Seattle. Google, Microsoft, OpenAI: Eine Woche tourte Ministerpräsident Wüst durch die USA - und ahnt jetzt besser, was auf sein Land zukommt.
Die sagenumwobene Microsoft-Unternehmenszentrale in Redmond, Großraum Seattle, mag Hendrik Wüst auf den ersten Blick so schmucklos erscheinen wie eine durchschnittliche Gesamtschule zuhause in NRW. Dass der NRW-Ministerpräsident hier aber überhaupt einen Termin bekommen hat, ist nicht selbstverständlich.
Microsoft-Vize Brad Smith, zu dem Staatenlenker aus aller Welt pilgern, empfängt ihn eine halbe Stunde lang und stellt sich hinterher mit dem Gast aus Germany für die Kameras auf. Gar nicht so leicht, weil bei Microsoft aus Sicherheitsgründen fast nirgendwo gefilmt werden darf.
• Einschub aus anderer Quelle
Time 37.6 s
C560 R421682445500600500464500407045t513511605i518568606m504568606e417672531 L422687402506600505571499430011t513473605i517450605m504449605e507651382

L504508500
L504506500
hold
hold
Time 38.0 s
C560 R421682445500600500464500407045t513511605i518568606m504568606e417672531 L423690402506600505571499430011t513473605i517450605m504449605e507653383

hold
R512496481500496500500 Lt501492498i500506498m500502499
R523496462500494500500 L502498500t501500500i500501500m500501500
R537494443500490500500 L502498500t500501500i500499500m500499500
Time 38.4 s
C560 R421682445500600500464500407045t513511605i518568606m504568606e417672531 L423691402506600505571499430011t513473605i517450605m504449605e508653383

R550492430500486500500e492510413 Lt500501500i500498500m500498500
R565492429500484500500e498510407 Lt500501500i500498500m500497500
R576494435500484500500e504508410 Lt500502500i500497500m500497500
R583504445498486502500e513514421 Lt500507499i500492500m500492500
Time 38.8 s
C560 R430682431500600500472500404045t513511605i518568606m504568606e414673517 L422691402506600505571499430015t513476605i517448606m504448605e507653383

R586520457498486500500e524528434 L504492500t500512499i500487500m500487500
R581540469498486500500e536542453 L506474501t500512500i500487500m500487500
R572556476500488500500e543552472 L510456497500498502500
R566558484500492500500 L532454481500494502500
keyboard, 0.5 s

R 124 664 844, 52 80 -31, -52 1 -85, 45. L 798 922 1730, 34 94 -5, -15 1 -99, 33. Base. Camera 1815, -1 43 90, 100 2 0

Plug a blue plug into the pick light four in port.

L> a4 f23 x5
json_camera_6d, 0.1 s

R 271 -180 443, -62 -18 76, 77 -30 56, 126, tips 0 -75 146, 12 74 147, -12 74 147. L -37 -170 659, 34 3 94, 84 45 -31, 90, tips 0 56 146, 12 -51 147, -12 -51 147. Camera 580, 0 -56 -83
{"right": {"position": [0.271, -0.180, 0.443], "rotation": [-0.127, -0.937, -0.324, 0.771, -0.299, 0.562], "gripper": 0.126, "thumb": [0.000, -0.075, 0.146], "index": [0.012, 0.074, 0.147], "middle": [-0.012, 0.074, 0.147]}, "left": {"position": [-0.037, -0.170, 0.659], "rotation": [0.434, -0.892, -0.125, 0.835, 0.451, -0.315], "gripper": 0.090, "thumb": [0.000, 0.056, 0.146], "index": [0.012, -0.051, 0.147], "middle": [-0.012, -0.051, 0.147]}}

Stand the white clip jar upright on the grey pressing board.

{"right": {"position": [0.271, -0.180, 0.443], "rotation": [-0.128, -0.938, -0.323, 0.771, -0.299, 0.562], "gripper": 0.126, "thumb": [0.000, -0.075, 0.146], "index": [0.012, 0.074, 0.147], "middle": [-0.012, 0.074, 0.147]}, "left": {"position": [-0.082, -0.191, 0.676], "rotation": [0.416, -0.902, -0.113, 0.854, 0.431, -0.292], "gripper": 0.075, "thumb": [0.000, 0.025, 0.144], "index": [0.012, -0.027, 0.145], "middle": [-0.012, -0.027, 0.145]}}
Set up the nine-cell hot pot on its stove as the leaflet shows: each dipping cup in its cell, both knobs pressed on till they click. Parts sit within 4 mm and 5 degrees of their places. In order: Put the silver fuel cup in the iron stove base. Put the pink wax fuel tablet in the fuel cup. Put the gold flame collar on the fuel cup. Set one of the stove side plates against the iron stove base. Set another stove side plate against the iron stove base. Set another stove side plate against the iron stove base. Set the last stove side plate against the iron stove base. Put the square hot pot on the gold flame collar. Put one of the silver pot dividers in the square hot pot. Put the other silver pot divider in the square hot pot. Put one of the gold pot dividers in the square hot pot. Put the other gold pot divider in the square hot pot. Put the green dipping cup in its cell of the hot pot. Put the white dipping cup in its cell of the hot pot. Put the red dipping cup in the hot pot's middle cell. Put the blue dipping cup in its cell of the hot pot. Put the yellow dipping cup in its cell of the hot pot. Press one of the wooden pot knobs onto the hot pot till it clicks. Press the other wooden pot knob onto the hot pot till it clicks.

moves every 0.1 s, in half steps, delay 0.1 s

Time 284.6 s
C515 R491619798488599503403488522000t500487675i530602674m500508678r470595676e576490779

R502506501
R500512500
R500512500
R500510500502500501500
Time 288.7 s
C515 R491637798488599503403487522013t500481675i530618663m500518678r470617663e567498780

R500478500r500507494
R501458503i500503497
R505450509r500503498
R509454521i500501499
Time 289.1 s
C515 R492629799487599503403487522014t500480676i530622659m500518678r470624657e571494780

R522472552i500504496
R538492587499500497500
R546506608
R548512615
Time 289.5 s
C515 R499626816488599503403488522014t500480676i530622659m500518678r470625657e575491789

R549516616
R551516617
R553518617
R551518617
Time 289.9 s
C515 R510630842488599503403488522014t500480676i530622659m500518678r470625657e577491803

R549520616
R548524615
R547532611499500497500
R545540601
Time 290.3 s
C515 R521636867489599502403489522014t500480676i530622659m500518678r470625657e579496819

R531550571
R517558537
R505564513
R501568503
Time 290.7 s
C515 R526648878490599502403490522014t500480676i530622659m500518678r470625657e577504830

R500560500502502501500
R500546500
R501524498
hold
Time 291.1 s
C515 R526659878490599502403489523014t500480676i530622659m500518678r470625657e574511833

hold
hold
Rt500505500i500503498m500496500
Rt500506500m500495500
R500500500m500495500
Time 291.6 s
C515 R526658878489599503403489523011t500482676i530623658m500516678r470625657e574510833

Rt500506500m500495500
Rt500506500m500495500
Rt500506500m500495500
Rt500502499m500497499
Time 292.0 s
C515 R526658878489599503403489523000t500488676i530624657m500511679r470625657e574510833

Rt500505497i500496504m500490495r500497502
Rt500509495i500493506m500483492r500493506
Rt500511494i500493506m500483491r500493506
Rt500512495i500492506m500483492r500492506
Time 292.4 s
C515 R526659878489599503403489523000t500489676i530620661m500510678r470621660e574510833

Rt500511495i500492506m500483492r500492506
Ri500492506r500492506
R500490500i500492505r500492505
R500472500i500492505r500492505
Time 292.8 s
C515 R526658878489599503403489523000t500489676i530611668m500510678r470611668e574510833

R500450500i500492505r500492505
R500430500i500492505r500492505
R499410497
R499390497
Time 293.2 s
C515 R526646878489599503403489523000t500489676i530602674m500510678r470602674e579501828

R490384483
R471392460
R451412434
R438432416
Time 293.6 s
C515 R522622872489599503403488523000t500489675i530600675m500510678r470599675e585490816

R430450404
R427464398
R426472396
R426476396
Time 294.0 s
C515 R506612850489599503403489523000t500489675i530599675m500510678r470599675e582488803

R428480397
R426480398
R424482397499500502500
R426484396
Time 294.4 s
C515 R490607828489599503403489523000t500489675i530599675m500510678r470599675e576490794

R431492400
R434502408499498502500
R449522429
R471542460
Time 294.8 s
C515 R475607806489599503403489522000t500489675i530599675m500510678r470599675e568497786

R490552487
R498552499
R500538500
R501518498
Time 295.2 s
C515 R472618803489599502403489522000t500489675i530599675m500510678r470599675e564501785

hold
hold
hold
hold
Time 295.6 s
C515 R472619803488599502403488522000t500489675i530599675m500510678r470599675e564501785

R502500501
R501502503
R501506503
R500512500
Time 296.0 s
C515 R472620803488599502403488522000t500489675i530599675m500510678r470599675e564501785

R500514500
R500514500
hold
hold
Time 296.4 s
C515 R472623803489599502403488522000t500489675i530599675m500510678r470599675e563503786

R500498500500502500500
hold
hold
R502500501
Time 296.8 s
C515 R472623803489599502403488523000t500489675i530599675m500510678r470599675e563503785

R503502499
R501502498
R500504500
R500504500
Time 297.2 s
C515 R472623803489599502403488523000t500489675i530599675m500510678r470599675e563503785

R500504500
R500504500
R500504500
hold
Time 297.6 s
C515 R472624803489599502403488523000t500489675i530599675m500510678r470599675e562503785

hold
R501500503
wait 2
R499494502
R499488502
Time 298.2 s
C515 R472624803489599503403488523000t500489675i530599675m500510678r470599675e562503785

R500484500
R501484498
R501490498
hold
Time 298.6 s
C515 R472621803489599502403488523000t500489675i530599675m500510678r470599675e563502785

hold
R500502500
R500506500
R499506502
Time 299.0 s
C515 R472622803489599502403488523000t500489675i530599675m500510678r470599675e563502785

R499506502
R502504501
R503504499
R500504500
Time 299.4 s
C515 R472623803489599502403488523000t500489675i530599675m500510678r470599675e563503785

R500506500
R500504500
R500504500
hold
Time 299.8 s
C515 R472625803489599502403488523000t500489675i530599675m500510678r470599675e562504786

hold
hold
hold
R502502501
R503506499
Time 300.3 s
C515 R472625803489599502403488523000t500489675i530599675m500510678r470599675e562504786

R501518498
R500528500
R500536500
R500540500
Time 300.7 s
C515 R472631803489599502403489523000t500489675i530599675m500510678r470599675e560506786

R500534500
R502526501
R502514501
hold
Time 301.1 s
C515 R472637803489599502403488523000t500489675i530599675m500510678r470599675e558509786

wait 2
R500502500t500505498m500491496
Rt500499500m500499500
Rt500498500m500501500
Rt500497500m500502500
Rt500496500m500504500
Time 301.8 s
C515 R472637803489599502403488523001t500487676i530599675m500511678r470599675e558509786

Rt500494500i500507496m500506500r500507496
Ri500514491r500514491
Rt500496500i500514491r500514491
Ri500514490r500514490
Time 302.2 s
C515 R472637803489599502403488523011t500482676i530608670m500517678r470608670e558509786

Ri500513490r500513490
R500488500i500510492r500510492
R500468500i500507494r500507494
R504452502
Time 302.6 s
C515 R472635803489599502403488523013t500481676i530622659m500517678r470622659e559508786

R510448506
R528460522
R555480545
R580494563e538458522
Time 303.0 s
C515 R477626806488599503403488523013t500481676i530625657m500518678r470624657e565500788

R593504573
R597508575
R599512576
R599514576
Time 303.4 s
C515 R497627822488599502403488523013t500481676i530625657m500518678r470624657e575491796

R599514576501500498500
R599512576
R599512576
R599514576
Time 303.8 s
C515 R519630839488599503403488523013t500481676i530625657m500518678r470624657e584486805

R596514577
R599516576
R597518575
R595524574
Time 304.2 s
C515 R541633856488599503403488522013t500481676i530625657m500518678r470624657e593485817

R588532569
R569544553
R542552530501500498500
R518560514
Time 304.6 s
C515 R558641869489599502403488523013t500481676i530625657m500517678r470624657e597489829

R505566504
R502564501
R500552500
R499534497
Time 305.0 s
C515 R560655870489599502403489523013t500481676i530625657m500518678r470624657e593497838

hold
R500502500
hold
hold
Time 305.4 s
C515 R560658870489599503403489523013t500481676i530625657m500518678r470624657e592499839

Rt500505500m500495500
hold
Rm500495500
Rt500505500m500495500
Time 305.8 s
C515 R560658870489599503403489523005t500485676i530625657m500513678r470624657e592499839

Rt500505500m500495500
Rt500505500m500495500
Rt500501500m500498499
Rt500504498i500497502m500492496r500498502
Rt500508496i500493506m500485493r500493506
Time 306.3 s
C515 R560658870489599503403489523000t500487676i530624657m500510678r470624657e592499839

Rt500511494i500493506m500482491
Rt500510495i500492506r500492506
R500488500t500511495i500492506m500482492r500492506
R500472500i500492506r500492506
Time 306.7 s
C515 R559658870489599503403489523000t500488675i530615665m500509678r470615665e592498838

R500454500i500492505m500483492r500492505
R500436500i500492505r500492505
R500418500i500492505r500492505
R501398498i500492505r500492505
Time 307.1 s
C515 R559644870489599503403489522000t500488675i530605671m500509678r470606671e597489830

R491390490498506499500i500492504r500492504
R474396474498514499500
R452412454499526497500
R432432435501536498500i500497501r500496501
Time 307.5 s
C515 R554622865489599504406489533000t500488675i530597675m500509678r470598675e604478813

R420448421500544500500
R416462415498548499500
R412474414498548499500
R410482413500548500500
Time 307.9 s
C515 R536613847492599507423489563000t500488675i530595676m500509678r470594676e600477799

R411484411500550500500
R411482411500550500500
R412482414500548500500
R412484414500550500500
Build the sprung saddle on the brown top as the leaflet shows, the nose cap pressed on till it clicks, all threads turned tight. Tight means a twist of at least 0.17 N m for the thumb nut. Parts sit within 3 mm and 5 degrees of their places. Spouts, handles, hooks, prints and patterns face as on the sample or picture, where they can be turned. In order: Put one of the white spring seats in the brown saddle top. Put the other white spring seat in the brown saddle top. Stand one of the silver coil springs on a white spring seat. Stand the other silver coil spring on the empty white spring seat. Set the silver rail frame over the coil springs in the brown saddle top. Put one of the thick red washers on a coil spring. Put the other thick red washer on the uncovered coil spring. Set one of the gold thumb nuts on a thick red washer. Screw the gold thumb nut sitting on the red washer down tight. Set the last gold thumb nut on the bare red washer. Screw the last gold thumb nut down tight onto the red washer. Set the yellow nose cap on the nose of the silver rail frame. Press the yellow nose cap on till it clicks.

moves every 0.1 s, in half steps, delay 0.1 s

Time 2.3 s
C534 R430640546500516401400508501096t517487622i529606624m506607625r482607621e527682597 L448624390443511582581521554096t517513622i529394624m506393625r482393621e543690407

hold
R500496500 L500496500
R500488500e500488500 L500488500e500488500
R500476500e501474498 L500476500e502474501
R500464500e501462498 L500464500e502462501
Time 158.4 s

Smith hält eine Glaskugel in der Hand, die flüssige Braunkohle aus dem Rheinischen Revier umschließt. Ein Gastgeschenk von Wüst. Der Microsoft-Mann revanchiert sich mit netten Worten über NRW, die auch als Selbstlob zu verstehen sind. Schließlich investiert der Konzern gerade 3,2 Milliarden Euro in Deutschland, den Großteil davon in riesige Rechenzentren im Rheinland.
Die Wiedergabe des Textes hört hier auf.